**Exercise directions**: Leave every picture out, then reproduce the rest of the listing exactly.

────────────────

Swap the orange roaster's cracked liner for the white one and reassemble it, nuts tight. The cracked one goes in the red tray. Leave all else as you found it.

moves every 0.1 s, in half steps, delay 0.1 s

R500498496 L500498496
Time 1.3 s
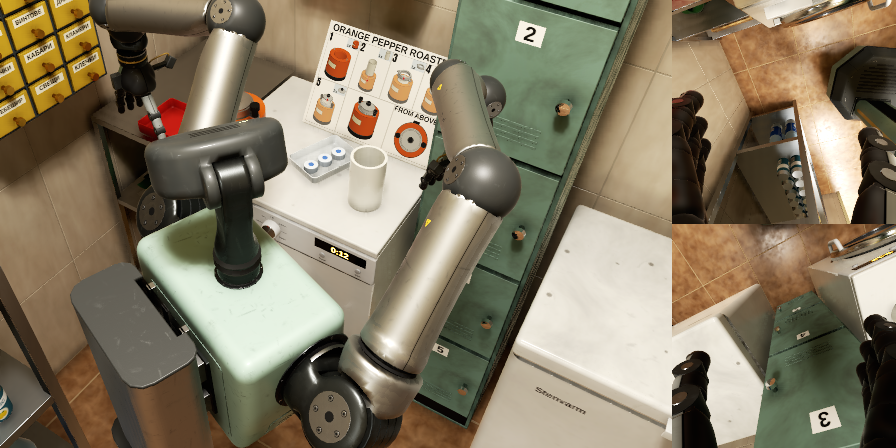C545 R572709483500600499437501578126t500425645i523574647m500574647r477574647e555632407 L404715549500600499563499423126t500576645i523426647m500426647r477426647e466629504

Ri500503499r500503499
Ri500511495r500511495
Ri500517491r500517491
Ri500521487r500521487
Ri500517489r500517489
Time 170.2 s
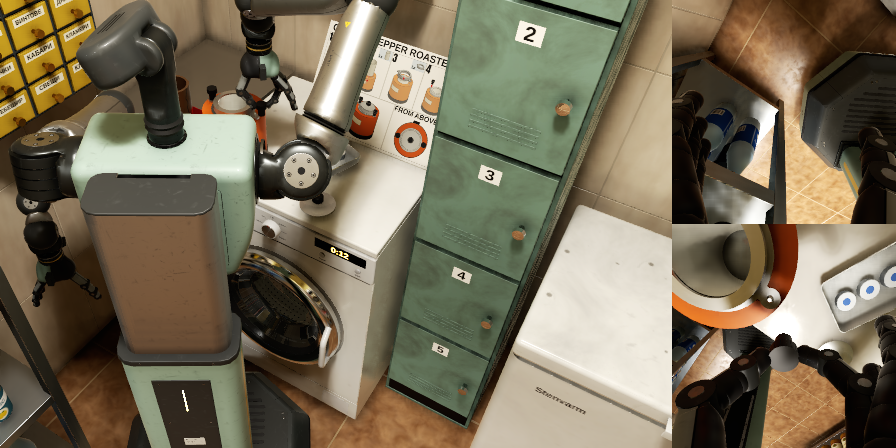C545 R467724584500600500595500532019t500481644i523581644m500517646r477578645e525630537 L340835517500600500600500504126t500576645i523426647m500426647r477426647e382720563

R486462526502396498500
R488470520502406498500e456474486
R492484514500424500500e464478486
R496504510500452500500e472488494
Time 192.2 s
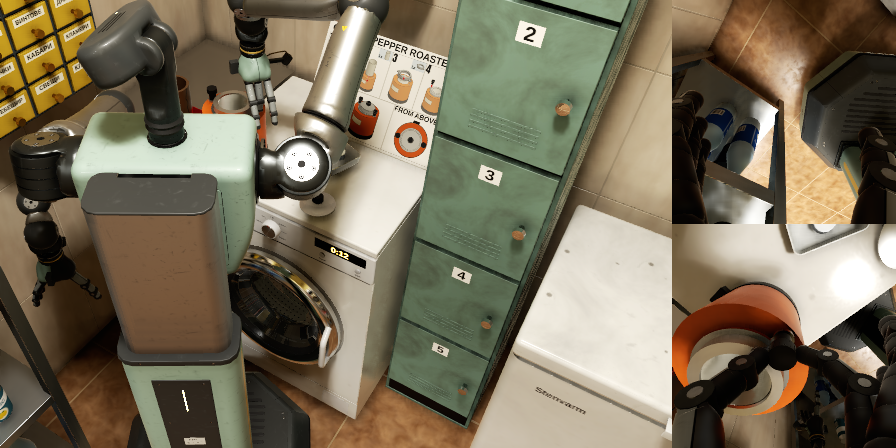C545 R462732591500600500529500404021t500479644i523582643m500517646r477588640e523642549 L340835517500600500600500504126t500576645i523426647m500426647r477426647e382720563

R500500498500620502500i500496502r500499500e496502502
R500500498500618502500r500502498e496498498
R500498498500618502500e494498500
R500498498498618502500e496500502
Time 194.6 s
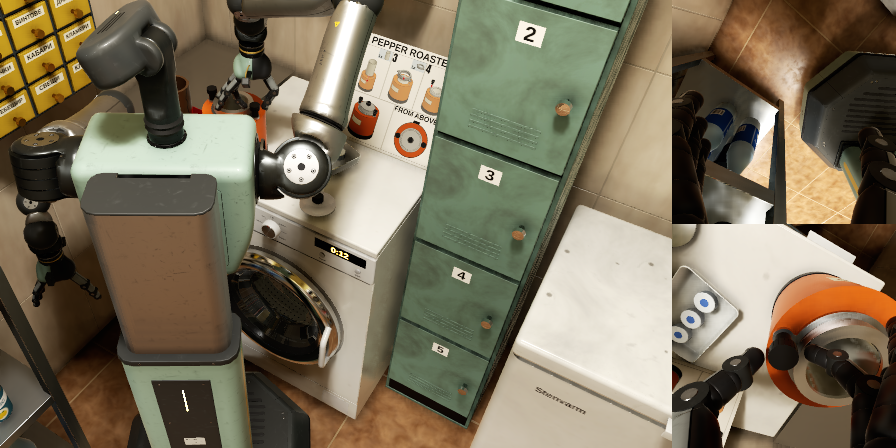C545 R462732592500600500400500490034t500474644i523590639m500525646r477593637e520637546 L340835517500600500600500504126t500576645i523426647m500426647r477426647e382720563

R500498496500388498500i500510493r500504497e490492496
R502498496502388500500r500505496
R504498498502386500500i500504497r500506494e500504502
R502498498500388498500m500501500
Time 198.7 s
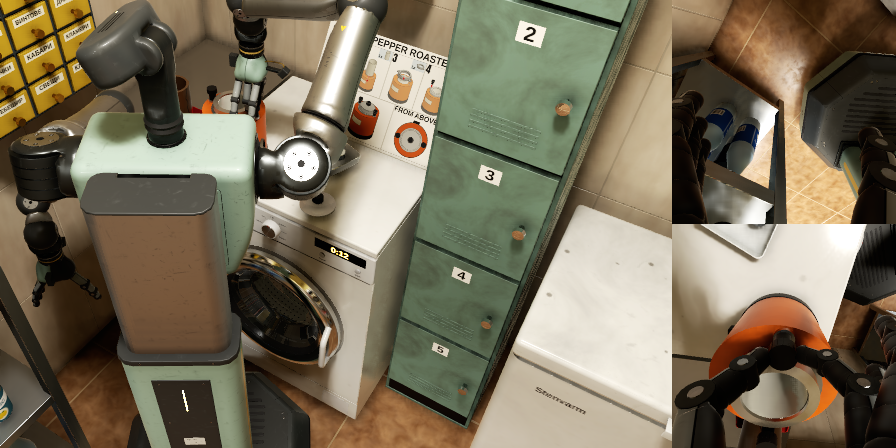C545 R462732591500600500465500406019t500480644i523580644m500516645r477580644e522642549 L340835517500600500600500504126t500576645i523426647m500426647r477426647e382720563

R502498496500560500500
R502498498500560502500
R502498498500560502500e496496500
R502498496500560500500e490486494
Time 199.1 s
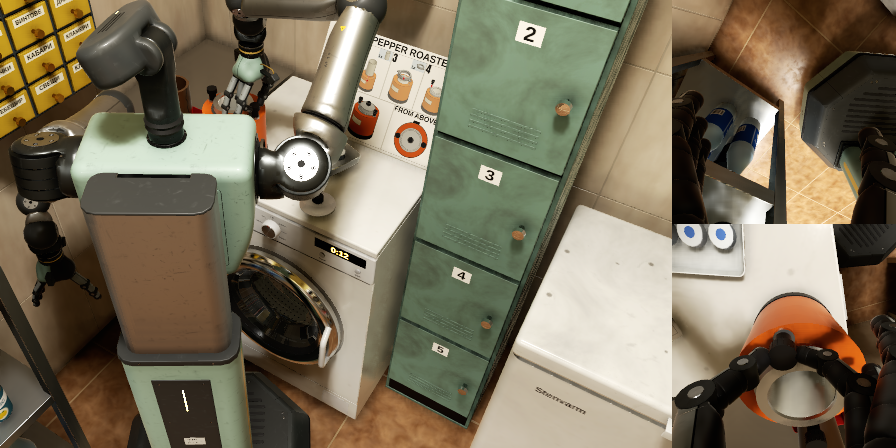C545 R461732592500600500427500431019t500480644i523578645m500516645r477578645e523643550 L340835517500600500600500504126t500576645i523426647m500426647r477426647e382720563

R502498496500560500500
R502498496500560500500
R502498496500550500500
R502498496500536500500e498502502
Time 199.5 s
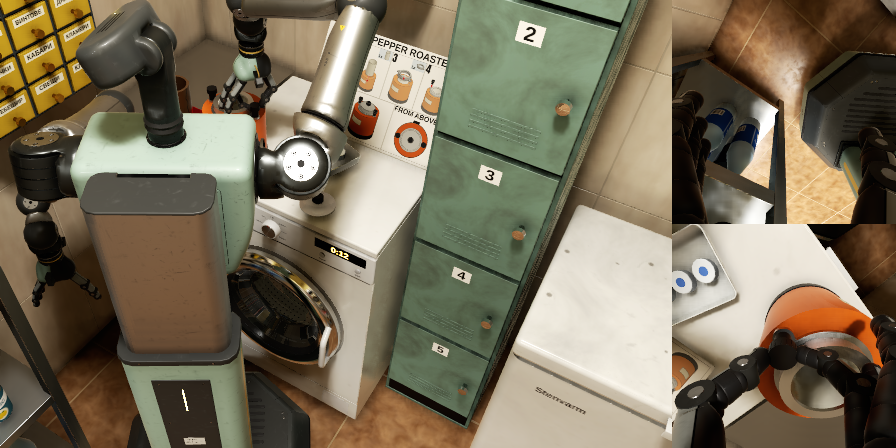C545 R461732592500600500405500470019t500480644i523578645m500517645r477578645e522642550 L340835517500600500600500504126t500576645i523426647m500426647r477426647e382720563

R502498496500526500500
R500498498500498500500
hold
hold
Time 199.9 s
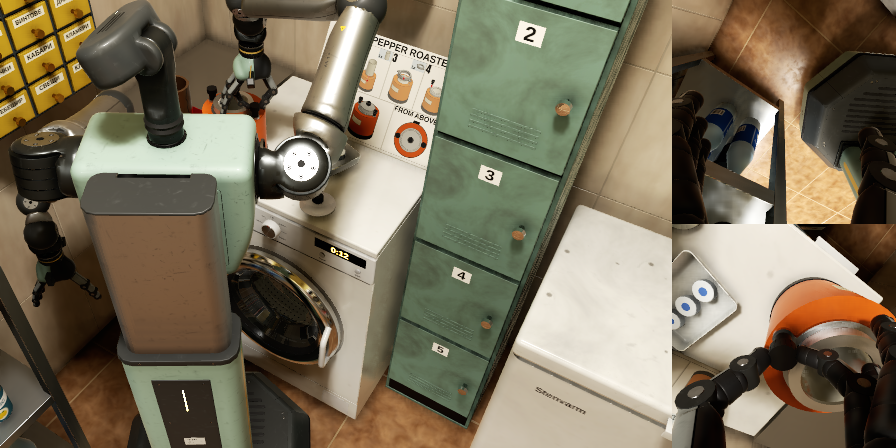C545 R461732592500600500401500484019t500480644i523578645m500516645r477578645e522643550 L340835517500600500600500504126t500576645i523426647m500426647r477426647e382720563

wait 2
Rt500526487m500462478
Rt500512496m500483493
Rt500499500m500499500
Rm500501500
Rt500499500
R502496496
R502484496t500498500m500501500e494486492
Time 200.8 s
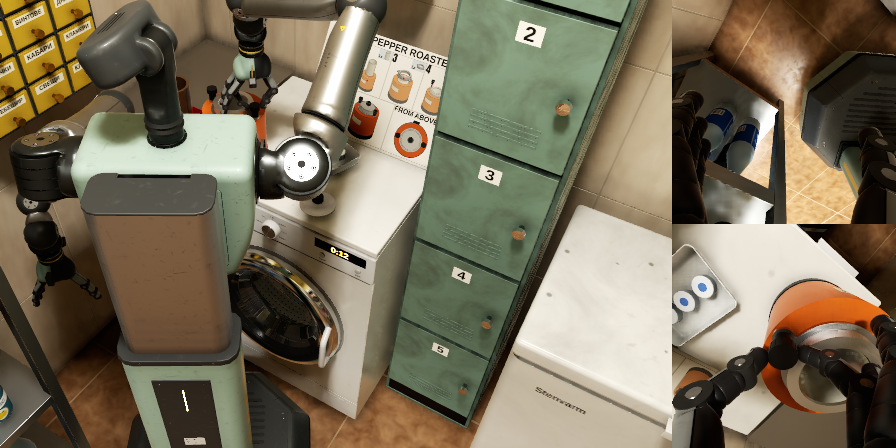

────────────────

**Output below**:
Swap the orange roaster's cracked liner for the white one and reassemble it, nuts tight. The cracked one goes in the red tray. Leave all else as you found it.

moves every 0.1 s, in half steps, delay 0.1 s

R500498496 L500498496
Time 1.3 s
C545 R572709483500600499437501578126t500425645i523574647m500574647r477574647e555632407 L404715549500600499563499423126t500576645i523426647m500426647r477426647e466629504

Ri500503499r500503499
Ri500511495r500511495
Ri500517491r500517491
Ri500521487r500521487
Ri500517489r500517489
Time 170.2 s
C545 R467724584500600500595500532019t500481644i523581644m500517646r477578645e525630537 L340835517500600500600500504126t500576645i523426647m500426647r477426647e382720563

R486462526502396498500
R488470520502406498500e456474486
R492484514500424500500e464478486
R496504510500452500500e472488494
Time 192.2 s
C545 R462732591500600500529500404021t500479644i523582643m500517646r477588640e523642549 L340835517500600500600500504126t500576645i523426647m500426647r477426647e382720563

R500500498500620502500i500496502r500499500e496502502
R500500498500618502500r500502498e496498498
R500498498500618502500e494498500
R500498498498618502500e496500502
Time 194.6 s
C545 R462732592500600500400500490034t500474644i523590639m500525646r477593637e520637546 L340835517500600500600500504126t500576645i523426647m500426647r477426647e382720563

R500498496500388498500i500510493r500504497e490492496
R502498496502388500500r500505496
R504498498502386500500i500504497r500506494e500504502
R502498498500388498500m500501500
Time 198.7 s
C545 R462732591500600500465500406019t500480644i523580644m500516645r477580644e522642549 L340835517500600500600500504126t500576645i523426647m500426647r477426647e382720563

R502498496500560500500
R502498498500560502500
R502498498500560502500e496496500
R502498496500560500500e490486494
Time 199.1 s
C545 R461732592500600500427500431019t500480644i523578645m500516645r477578645e523643550 L340835517500600500600500504126t500576645i523426647m500426647r477426647e382720563

R502498496500560500500
R502498496500560500500
R502498496500550500500
R502498496500536500500e498502502
Time 199.5 s
C545 R461732592500600500405500470019t500480644i523578645m500517645r477578645e522642550 L340835517500600500600500504126t500576645i523426647m500426647r477426647e382720563

R502498496500526500500
R500498498500498500500
hold
hold
Time 199.9 s
C545 R461732592500600500401500484019t500480644i523578645m500516645r477578645e522643550 L340835517500600500600500504126t500576645i523426647m500426647r477426647e382720563

wait 2
Rt500526487m500462478
Rt500512496m500483493
Rt500499500m500499500
Rm500501500
Rt500499500
R502496496
R502484496t500498500m500501500e494486492
Time 200.8 s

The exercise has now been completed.